Melalui kerja sama ini, materi keselamatan akan diperkenalkan kepada peserta didik secara bertahap melalui edukasi, sosialisasi, dan pelatihan kesiapsiagaan.

Tujuannya agar generasi muda memiliki karakter tangguh (resilience), memahami langkah penyelamatan diri, serta mampu memberikan pertolongan awal ketika menghadapi kondisi darurat.

Abdul Rahman menilai langkah tersebut sangat penting mengingat Kabupaten Natuna dan Kabupaten Kepulauan Anambas merupakan wilayah kepulauan yang memiliki tingkat kerentanan cukup tinggi terhadap berbagai kondisi darurat, baik bencana alam maupun kecelakaan.

“Natuna dan Anambas merupakan daerah kepulauan dengan tingkat kerentanan cukup tinggi. Jika sejak di sekolah generasi muda telah dibekali pengetahuan dasar SAR, maka pada saat terjadi kondisi darurat mereka tidak panik dan dapat menjadi penolong pertama bagi keselamatan diri sendiri dan orang lain,” katanya.

Sebagai implementasi kerja sama tersebut, Kantor SAR Natuna akan terus memperluas program SAR Goes to School, yang selama ini rutin dilaksanakan di berbagai satuan pendidikan mulai dari PAUD, sekolah dasar, sekolah menengah, madrasah, hingga perguruan tinggi di Kabupaten Natuna dan Kabupaten Kepulauan Anambas.

Program tersebut tidak hanya memberikan pengenalan mengenai tugas dan fungsi SAR, tetapi juga membekali peserta didik dengan pengetahuan dasar tentang keselamatan, mitigasi bencana, teknik evakuasi sederhana, hingga langkah-langkah yang harus dilakukan saat menghadapi keadaan darurat.

Abdul Rahman berharap sinergi dengan Kemenag dan Disdikbud mampu memperluas jangkauan edukasi keselamatan sehingga budaya sadar bencana dapat tumbuh di lingkungan sekolah dan menjadi bagian dari karakter generasi muda.

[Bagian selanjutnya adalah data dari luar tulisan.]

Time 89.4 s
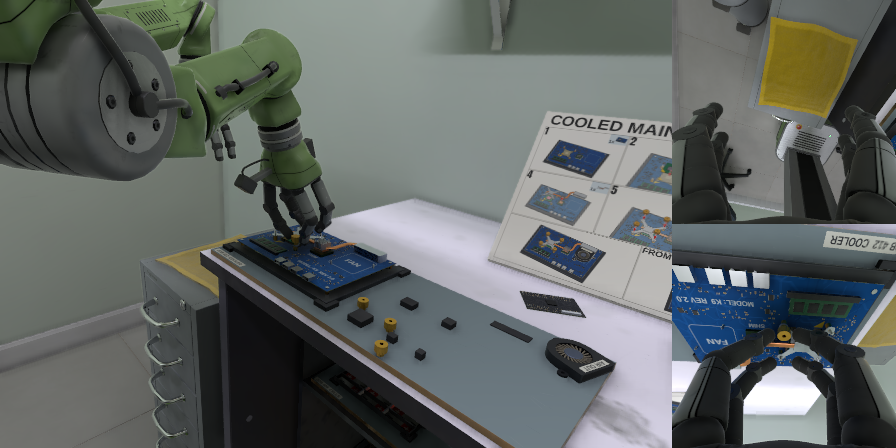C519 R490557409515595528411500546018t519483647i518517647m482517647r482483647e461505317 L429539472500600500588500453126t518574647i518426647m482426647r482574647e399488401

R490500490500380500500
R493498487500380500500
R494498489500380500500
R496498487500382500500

“Melalui kerja sama ini, kami berharap peningkatan kesadaran terhadap keselamatan saat kondisi darurat dan kecelakaan tidak hanya menjadi tanggung jawab Kantor SAR Natuna, tetapi menjadi gerakan bersama seluruh elemen pendidikan di Natuna. Dengan demikian, akan lahir generasi yang lebih siap, tangguh, dan peduli terhadap keselamatan diri maupun sesama,” pungkasnya. (Rap)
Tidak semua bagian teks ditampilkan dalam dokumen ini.